5 Normed Vector Spaces
5.1 Definition of a Normed Vector Space
A Normed Vector Space \(\mathcal{N}\) is a vector space \(\mathcal{V}\) over a field \(\mathcal{F}\) equipped with a Norm \(\left\Vert \cdot\right\Vert :\mathcal{V}\rightarrow\mathbb{R}\) obeying the following axioms.
\(\forall|a\rangle,|b\rangle\in V\); \(\alpha\in F:\)
[N1]: \(\left\Vert |a\rangle\right\Vert \ge0\) (non-negativity)
[N2]: \(\left\Vert |a\rangle\right\Vert =0\implies|a\rangle=|0\rangle\) (positive definiteness)
[N3]: \(\left\Vert \alpha|a\rangle\right\Vert =\left|\alpha\right|\left\Vert |a\rangle\right\Vert\) (absolute homogeneity)

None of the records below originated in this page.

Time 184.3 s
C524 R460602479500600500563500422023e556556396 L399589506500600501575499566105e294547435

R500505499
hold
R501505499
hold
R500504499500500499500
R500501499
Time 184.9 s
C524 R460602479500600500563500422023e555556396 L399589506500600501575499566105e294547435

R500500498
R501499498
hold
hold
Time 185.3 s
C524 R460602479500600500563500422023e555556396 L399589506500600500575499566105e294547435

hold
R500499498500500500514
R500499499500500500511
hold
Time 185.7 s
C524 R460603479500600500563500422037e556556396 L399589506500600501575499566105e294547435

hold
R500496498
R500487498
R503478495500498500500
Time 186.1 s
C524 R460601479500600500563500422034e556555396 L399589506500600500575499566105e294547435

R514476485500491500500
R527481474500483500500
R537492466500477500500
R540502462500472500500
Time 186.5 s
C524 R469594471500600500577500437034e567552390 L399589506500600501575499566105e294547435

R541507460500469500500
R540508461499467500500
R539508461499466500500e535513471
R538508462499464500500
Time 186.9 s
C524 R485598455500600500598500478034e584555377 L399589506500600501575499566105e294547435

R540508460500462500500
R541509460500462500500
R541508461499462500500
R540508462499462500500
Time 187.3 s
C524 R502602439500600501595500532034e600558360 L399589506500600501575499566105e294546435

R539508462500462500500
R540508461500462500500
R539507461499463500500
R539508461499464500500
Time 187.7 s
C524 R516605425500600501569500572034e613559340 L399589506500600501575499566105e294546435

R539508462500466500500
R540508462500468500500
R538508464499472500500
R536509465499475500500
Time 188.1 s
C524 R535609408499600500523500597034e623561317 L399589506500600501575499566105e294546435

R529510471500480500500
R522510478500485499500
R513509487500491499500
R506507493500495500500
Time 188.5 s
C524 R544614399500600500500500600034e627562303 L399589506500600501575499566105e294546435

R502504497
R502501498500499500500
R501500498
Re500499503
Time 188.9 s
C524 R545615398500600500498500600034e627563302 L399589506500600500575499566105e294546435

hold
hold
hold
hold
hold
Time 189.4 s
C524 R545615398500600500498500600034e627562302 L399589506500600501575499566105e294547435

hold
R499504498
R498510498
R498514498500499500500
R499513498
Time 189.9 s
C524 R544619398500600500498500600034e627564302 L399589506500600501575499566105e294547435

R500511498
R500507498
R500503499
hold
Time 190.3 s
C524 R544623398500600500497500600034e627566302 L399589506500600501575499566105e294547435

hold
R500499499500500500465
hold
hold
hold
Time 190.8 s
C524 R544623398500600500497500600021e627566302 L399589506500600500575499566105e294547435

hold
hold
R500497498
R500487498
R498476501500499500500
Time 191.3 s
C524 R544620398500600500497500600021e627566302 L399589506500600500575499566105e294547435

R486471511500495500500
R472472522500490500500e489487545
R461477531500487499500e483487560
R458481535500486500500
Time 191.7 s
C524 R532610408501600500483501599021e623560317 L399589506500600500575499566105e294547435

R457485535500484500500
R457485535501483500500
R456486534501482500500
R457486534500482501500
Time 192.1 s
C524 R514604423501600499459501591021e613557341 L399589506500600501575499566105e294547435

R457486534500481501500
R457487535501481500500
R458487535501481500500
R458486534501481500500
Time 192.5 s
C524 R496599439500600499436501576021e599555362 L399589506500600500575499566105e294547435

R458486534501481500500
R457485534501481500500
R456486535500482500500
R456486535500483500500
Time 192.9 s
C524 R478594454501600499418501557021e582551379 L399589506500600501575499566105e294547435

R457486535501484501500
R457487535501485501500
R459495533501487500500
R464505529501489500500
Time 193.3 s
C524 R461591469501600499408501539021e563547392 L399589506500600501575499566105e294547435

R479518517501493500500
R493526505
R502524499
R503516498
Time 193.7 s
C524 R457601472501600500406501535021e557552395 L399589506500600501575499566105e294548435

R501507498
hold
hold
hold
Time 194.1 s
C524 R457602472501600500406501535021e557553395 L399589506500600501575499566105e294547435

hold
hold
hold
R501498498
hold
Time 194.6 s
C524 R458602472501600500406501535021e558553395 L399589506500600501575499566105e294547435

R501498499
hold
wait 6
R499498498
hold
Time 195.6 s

[N4]: \(\left\Vert |a\rangle+|b\rangle\right\Vert \le\left\Vert |a\rangle\right\Vert +\left\Vert |b\rangle\right\Vert\) (subadditivity, aka the triangle inequality).
Equivalently, a normed vector space is an ordered pair \(\mathcal{N}=\left(\mathcal{V},\left\Vert \cdot\right\Vert \right)\) obeying these axioms.
5.2 Examples of Normed Vector Spaces
Lemma [\(l\)I2] implies that we can always define the norm in any inner product space:
For a vector \(|a\rangle\) in an inner product space \(\mathcal{I}\), the Norm induced by the inner product is defined to be
\[\left\Vert |a\rangle\right\Vert \triangleq\sqrt{\langle a|a\rangle}\].
Hence, every inner product space is also a normed vector space: \(\mathcal{I}\subseteq\mathcal{N}\). As a result, all the examples of inner product spaces serve as examples of normed vector spaces.